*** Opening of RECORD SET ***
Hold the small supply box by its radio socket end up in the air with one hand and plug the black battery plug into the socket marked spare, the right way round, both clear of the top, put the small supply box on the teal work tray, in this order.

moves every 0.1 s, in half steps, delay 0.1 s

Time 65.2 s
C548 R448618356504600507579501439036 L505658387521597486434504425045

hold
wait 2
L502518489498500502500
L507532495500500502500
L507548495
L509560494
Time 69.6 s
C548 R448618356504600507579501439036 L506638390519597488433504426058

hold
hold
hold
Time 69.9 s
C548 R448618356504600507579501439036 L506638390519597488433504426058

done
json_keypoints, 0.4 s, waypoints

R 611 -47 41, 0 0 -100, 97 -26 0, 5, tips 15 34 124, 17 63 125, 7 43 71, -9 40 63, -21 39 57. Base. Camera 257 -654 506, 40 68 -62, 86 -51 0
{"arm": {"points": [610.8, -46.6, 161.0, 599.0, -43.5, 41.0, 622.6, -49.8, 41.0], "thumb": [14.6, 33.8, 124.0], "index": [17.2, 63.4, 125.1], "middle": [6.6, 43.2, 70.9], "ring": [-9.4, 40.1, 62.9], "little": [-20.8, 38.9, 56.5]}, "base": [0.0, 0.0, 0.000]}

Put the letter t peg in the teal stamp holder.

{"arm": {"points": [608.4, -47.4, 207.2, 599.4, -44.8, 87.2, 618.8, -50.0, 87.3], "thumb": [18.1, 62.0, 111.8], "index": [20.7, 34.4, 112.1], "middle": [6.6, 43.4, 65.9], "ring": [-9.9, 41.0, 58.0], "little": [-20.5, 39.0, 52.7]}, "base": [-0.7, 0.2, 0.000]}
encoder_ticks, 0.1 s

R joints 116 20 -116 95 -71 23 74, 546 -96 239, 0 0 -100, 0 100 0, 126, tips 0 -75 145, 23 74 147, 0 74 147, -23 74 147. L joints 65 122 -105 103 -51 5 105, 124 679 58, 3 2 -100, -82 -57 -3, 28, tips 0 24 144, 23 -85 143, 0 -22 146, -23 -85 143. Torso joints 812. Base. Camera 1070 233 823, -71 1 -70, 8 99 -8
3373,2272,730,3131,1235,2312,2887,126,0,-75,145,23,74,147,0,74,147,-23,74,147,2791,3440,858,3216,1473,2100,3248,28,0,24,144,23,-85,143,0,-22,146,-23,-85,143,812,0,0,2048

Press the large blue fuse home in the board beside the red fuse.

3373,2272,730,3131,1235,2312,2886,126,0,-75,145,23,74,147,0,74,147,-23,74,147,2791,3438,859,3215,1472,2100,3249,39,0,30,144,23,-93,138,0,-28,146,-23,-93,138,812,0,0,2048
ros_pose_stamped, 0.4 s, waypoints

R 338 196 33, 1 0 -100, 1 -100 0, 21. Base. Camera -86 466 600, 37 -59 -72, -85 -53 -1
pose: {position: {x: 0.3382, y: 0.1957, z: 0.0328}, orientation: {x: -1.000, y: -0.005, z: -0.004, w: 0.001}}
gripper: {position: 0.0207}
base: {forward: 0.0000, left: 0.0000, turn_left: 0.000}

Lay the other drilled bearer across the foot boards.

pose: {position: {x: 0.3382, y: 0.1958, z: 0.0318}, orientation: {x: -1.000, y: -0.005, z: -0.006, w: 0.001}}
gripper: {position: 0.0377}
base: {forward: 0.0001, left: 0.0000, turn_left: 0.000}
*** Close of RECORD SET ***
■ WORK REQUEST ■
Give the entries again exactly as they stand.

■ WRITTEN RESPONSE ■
Hold the small supply box by its radio socket end up in the air with one hand and plug the black battery plug into the socket marked spare, the right way round, both clear of the top, put the small supply box on the teal work tray, in this order.

moves every 0.1 s, in half steps, delay 0.1 s

Time 65.2 s
C548 R448618356504600507579501439036 L505658387521597486434504425045

hold
wait 2
L502518489498500502500
L507532495500500502500
L507548495
L509560494
Time 69.6 s
C548 R448618356504600507579501439036 L506638390519597488433504426058

hold
hold
hold
Time 69.9 s
C548 R448618356504600507579501439036 L506638390519597488433504426058

done
json_keypoints, 0.4 s, waypoints

R 611 -47 41, 0 0 -100, 97 -26 0, 5, tips 15 34 124, 17 63 125, 7 43 71, -9 40 63, -21 39 57. Base. Camera 257 -654 506, 40 68 -62, 86 -51 0
{"arm": {"points": [610.8, -46.6, 161.0, 599.0, -43.5, 41.0, 622.6, -49.8, 41.0], "thumb": [14.6, 33.8, 124.0], "index": [17.2, 63.4, 125.1], "middle": [6.6, 43.2, 70.9], "ring": [-9.4, 40.1, 62.9], "little": [-20.8, 38.9, 56.5]}, "base": [0.0, 0.0, 0.000]}

Put the letter t peg in the teal stamp holder.

{"arm": {"points": [608.4, -47.4, 207.2, 599.4, -44.8, 87.2, 618.8, -50.0, 87.3], "thumb": [18.1, 62.0, 111.8], "index": [20.7, 34.4, 112.1], "middle": [6.6, 43.4, 65.9], "ring": [-9.9, 41.0, 58.0], "little": [-20.5, 39.0, 52.7]}, "base": [-0.7, 0.2, 0.000]}
encoder_ticks, 0.1 s

R joints 116 20 -116 95 -71 23 74, 546 -96 239, 0 0 -100, 0 100 0, 126, tips 0 -75 145, 23 74 147, 0 74 147, -23 74 147. L joints 65 122 -105 103 -51 5 105, 124 679 58, 3 2 -100, -82 -57 -3, 28, tips 0 24 144, 23 -85 143, 0 -22 146, -23 -85 143. Torso joints 812. Base. Camera 1070 233 823, -71 1 -70, 8 99 -8
3373,2272,730,3131,1235,2312,2887,126,0,-75,145,23,74,147,0,74,147,-23,74,147,2791,3440,858,3216,1473,2100,3248,28,0,24,144,23,-85,143,0,-22,146,-23,-85,143,812,0,0,2048

Press the large blue fuse home in the board beside the red fuse.

3373,2272,730,3131,1235,2312,2886,126,0,-75,145,23,74,147,0,74,147,-23,74,147,2791,3438,859,3215,1472,2100,3249,39,0,30,144,23,-93,138,0,-28,146,-23,-93,138,812,0,0,2048
ros_pose_stamped, 0.4 s, waypoints

R 338 196 33, 1 0 -100, 1 -100 0, 21. Base. Camera -86 466 600, 37 -59 -72, -85 -53 -1
pose: {position: {x: 0.3382, y: 0.1957, z: 0.0328}, orientation: {x: -1.000, y: -0.005, z: -0.004, w: 0.001}}
gripper: {position: 0.0207}
base: {forward: 0.0000, left: 0.0000, turn_left: 0.000}

Lay the other drilled bearer across the foot boards.

pose: {position: {x: 0.3382, y: 0.1958, z: 0.0318}, orientation: {x: -1.000, y: -0.005, z: -0.006, w: 0.001}}
gripper: {position: 0.0377}
base: {forward: 0.0001, left: 0.0000, turn_left: 0.000}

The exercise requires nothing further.